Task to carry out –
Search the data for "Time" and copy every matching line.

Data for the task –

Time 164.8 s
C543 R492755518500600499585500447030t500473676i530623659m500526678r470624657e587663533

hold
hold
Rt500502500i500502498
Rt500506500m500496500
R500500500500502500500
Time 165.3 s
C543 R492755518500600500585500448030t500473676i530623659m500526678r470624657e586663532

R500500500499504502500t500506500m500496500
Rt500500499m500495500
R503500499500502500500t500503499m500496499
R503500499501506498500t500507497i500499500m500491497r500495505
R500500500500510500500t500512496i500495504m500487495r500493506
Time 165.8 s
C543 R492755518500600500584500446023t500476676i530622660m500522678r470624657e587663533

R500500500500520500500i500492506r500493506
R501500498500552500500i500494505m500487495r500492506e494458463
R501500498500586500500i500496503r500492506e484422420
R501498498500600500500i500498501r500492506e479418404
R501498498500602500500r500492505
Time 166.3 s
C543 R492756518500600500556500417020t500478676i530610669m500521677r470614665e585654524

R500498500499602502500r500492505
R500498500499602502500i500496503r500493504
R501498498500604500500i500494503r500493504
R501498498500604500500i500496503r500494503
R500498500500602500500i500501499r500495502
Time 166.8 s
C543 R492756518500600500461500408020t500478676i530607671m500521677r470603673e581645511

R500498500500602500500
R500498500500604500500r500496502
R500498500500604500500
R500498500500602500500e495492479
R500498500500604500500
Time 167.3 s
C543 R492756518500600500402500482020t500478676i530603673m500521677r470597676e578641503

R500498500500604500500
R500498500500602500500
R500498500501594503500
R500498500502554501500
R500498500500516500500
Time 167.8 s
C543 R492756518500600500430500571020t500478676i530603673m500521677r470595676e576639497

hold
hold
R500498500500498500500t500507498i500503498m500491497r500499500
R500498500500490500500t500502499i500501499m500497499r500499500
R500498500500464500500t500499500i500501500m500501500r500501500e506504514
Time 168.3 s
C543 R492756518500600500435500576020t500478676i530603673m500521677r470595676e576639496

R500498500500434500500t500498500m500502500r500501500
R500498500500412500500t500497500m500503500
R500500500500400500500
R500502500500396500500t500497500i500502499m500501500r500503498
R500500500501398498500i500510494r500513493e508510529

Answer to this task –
Time 164.8 s
Time 165.3 s
Time 165.8 s
Time 166.3 s
Time 166.8 s
Time 167.3 s
Time 167.8 s
Time 168.3 s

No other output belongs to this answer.